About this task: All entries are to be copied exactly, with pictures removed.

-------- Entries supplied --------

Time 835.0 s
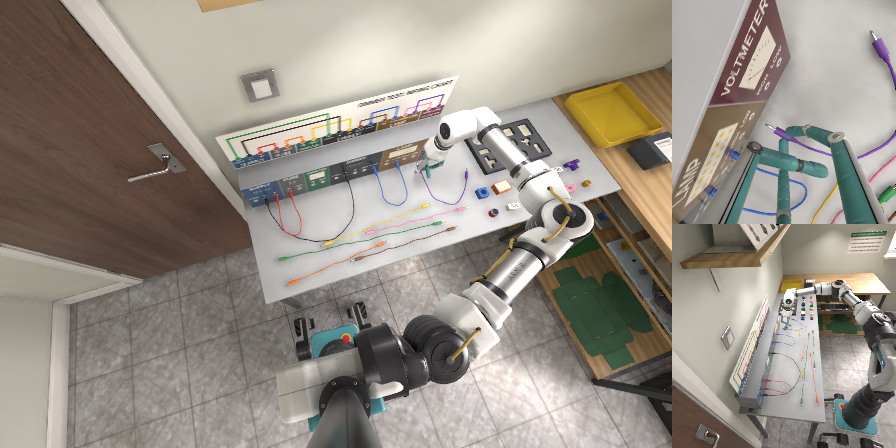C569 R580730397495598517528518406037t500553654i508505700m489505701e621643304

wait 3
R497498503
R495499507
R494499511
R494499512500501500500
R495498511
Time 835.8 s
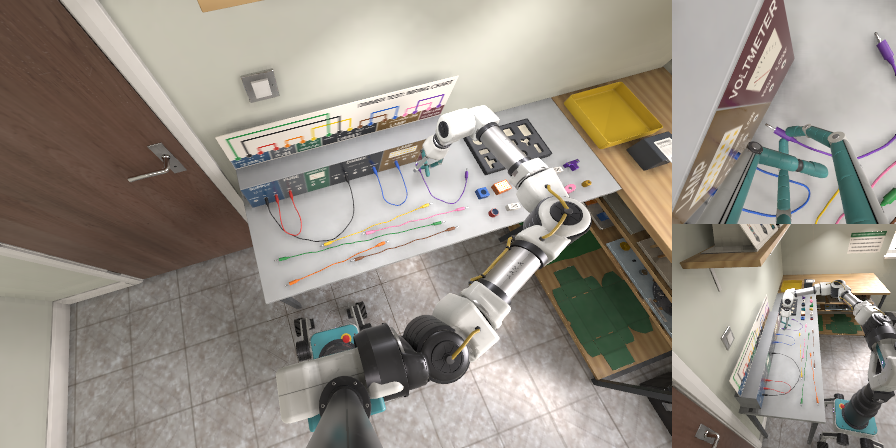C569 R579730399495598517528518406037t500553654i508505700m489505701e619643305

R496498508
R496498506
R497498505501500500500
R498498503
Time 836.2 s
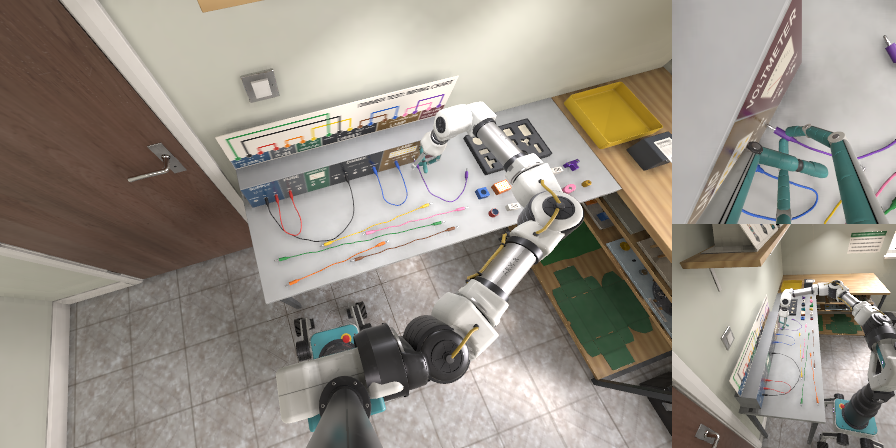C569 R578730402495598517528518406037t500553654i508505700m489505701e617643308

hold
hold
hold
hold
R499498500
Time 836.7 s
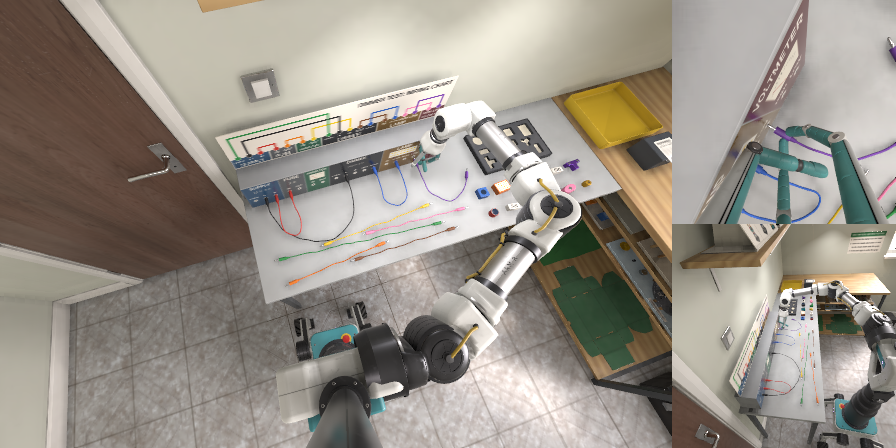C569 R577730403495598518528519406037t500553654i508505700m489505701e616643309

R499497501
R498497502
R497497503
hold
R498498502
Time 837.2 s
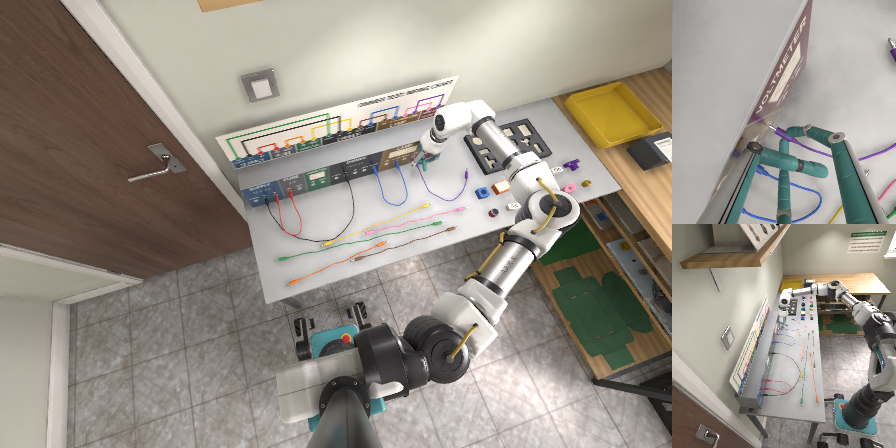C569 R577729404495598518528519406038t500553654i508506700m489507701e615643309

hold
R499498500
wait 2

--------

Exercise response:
Time 835.0 s
C569 R580730397495598517528518406037t500553654i508505700m489505701e621643304

wait 3
R497498503
R495499507
R494499511
R494499512500501500500
R495498511
Time 835.8 s
C569 R579730399495598517528518406037t500553654i508505700m489505701e619643305

R496498508
R496498506
R497498505501500500500
R498498503
Time 836.2 s
C569 R578730402495598517528518406037t500553654i508505700m489505701e617643308

hold
hold
hold
hold
R499498500
Time 836.7 s
C569 R577730403495598518528519406037t500553654i508505700m489505701e616643309

R499497501
R498497502
R497497503
hold
R498498502
Time 837.2 s
C569 R577729404495598518528519406038t500553654i508506700m489507701e615643309

hold
R499498500
wait 2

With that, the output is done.